The authors have tested the automatic calibration module on several different UDS models and configurations. During the analysis, a number of problems and limitations emerged. First of all, it is necessary to mention some limitations regarding the SWMM5. If the modeled system only contains pipes, the excess water that infiltrates into the soil within the pervious areas is not included in the runoff calculations; typically, this is not an issue. This becomes a problem once there are ditches in the model into which the water exfiltrates from the ground. For such cases, it is necessary to include aquifers in the model and connect them to some junctions, similarly to surface catchments. The area of such catchment is usually estimated using surface elevation models, and therefore, it often does not coincide with the area of the groundwater basin (for example, part of precipitation that infiltrated into the soil in other catchments may exfiltrate into a ditch within another catchment). Therefore, it is suggested to adjust the size of the aquifers during the calibration. As such adjustment changes the size of the catchments in the model, it is evident that the modeler must be extra diligent when assessing and ensuring the model performance during different scenarios and flow regimes.
The second calibration option (B) contains five parameters, which may be calibrated simultaneously. It is possible to increase this number in the future, but a large number of parameters often give unrealistic results, especially in the case of a low number of measurements.
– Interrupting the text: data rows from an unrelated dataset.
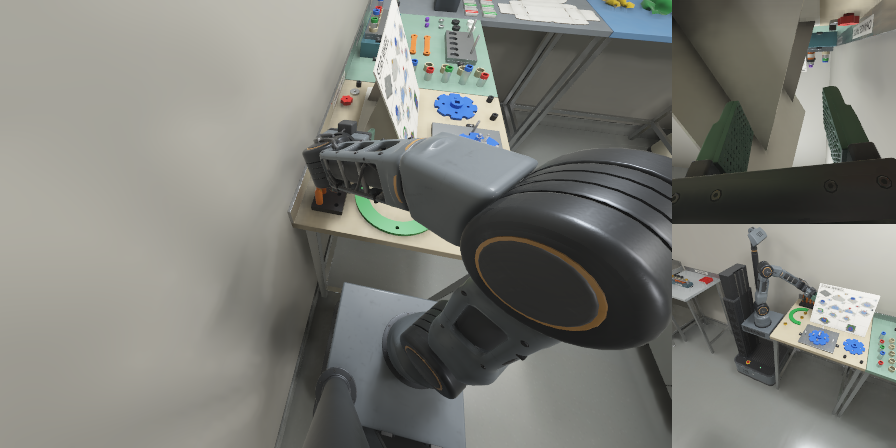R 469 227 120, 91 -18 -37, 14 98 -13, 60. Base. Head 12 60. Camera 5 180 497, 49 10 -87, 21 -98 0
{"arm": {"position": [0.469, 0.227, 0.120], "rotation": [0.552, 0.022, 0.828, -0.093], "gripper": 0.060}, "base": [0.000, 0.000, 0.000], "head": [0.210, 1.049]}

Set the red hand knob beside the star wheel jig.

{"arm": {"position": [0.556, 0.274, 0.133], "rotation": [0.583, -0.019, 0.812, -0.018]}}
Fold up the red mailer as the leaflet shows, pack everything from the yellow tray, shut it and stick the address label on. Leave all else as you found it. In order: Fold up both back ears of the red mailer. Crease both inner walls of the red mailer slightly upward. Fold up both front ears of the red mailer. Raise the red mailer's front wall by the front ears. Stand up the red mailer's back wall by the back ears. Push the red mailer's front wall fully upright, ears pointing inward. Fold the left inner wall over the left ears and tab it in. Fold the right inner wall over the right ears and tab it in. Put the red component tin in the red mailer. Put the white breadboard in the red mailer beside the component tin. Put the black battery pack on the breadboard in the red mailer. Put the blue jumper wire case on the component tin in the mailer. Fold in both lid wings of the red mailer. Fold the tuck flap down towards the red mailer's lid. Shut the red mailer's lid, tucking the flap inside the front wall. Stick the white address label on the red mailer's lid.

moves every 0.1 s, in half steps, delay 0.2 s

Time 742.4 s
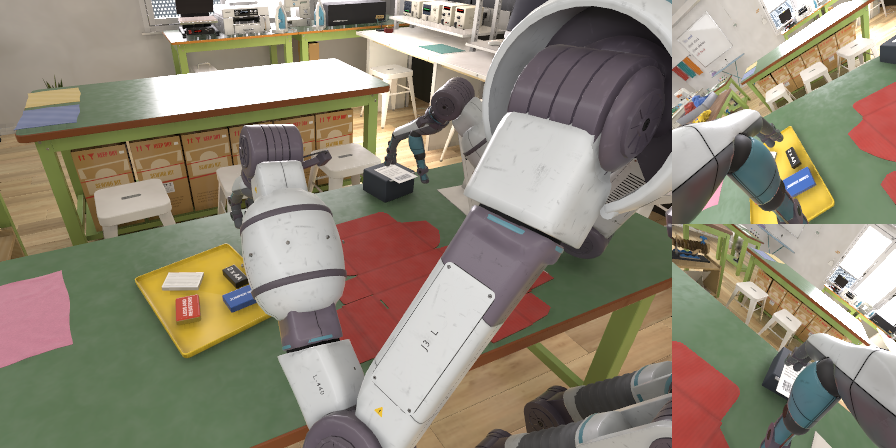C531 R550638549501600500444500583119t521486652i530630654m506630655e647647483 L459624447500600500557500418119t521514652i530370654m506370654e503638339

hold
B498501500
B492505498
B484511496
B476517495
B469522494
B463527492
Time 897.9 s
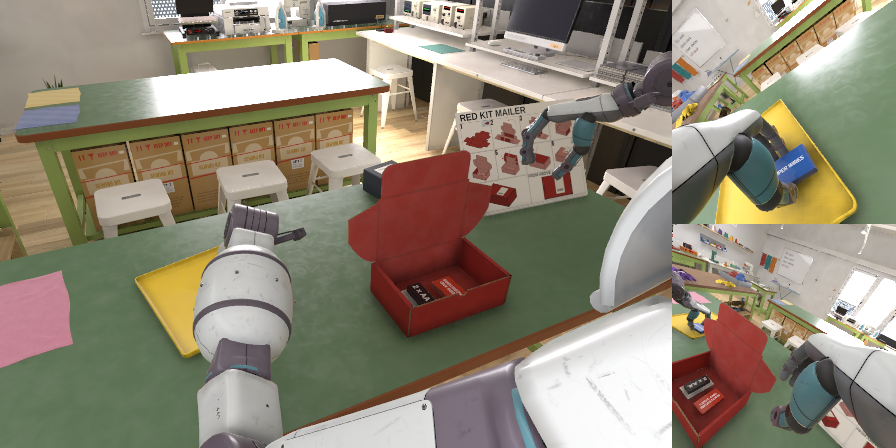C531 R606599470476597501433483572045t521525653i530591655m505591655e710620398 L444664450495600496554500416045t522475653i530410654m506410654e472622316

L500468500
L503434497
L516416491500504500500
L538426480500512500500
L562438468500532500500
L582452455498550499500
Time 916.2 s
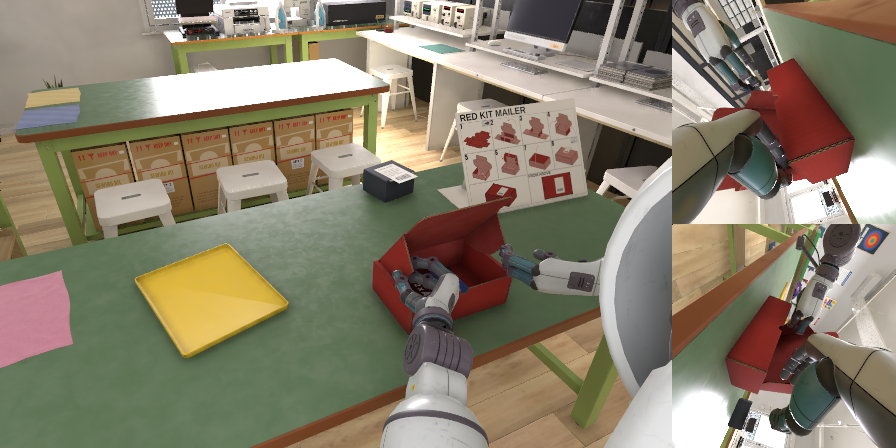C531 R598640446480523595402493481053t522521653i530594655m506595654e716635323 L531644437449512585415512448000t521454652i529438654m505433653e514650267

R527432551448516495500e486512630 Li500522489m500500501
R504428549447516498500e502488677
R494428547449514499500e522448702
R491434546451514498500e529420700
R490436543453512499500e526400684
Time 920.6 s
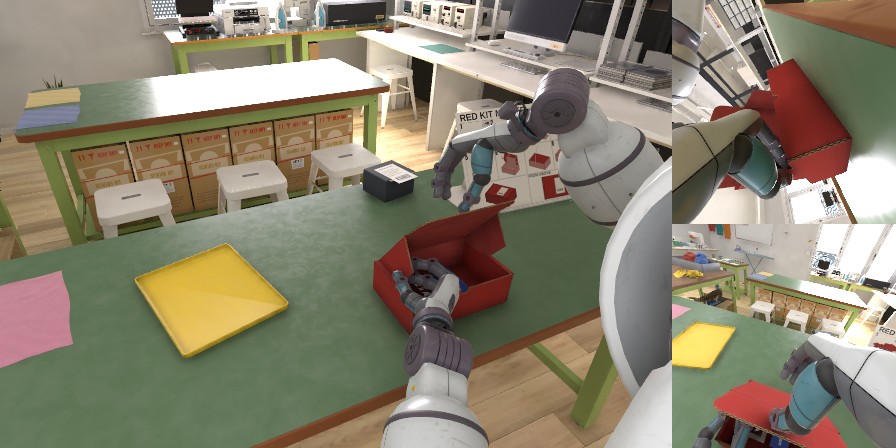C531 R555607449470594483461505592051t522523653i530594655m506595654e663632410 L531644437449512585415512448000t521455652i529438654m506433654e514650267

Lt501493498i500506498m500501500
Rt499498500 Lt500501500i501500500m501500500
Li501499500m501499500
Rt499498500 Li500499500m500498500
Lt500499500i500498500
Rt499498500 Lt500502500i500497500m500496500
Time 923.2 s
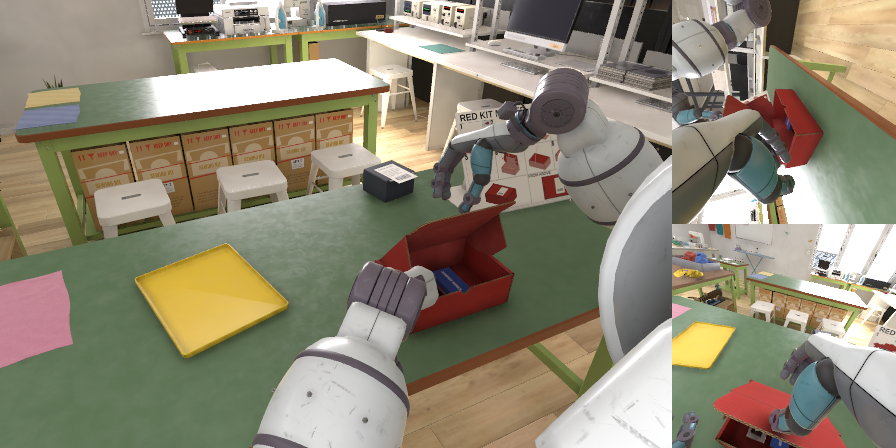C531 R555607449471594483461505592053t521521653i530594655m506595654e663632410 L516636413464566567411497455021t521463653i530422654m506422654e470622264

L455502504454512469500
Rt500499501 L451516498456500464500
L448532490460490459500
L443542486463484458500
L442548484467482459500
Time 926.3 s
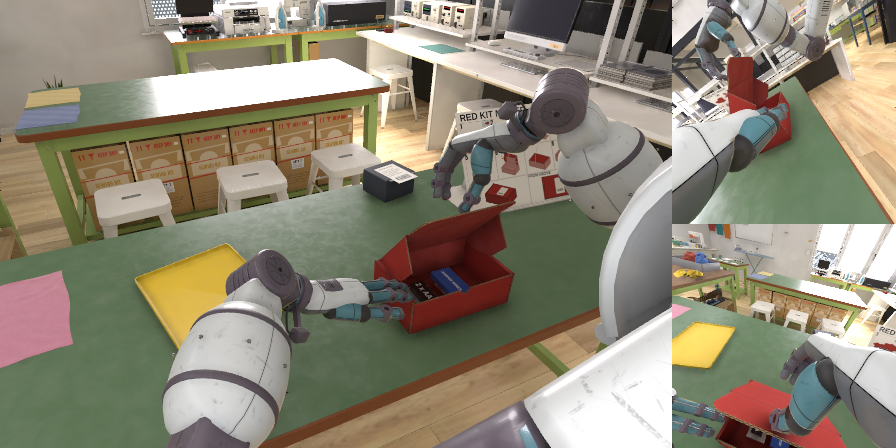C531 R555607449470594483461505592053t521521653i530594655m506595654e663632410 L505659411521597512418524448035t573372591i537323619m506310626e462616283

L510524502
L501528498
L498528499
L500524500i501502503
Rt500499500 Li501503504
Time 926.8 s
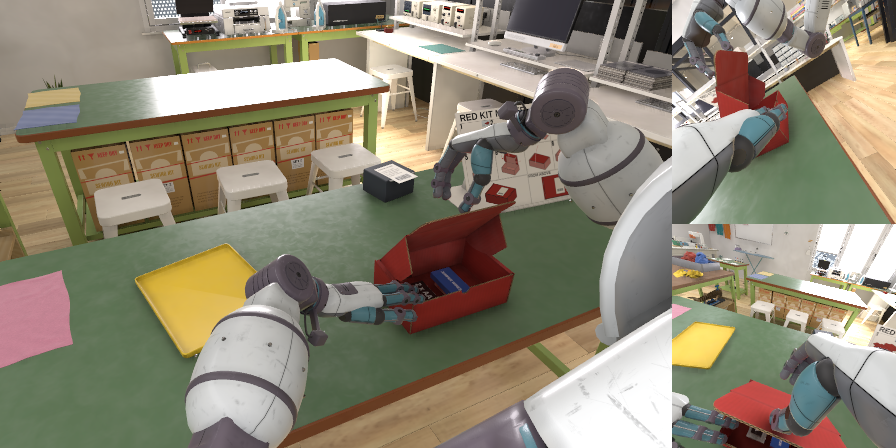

Additionally, the addition of parameters may increase the number of errors in the simulations, as in some cases, the SWMM stops the calculation during calibration. The termination of the process of calculation is typically related to the selected calibration parameters, and it refers to conflicts between different parameters and their limits. In such cases, it is suggested to exclude some of the calibration parameters and perform an initial sensitivity study to analyze the impact of different parameters on the calibration and SWMM performance in general. The initial feedback on the calibration is provided in the MS Excel UI through the process finish code. The error messages are given through eight different states. These states give an instant overview to the user on the background of calibration failure (e.g., if the input parameters were improperly selected or if the selected precision was too small) or success (e.g., giving an indication on the lowest relative error). Additionally, as a source of reference and self-help, a worksheet containing a list of SWMM errors with their short descriptions was added to the Excel workbook. The addition of this worksheet is supposed to provide a quick and low-effort means of looking up the potential reasons why the program does not work as expected.

5. Conclusions

  • A dynamic link library was created for the automatic calibration of urban drainage system models in SWMM5. It is possible to use the DLL in MS Excel, as well as in other computer programs. In this study, the user interface for the automatic calibration module was created in MS Excel.
  • MS Excel was selected because it has several built-in analysis and visualization capabilities, and it is a familiar software for the potential users.
  • The initial testing of the calibration module pointed out several limitations both in the SWMM5 and the module itself. These limitations must be considered and addressed during the calibration and usage of the hydraulic model. The reduction in the limitations is an on-going task, as is the creation of a dedicated help file and user manual to support the potential users of the module.
  • Automatic model calibration may still be arduous and time consuming, as the number of parameters that must be included in the calibration can be high. For such cases, parallel computation may be used.
  • Upon request, the automatic calibration module is freely available to all interested parties.

Author Contributions

Conceptualization, I.A., A.V. and N.K.; methodology, I.A. and A.V.; software development, A.V. and K.S.; validation, I.A., K.K. and K.S.; writing—original draft preparation, I.A., A.V., N.K., K.K. and M.T.; writing—review and editing, I.A., A.V., N.K., K.K., M.T. and K.S.; visualization, K.K., M.T. and K.S. All authors have read and agreed to the published version of the manuscript.

Funding

This work was supported by the Estonian Research Council, grant number PRG667, and the European Union (European Regional Development Fund) Interreg Baltic Sea Region Programme, grant number #R093.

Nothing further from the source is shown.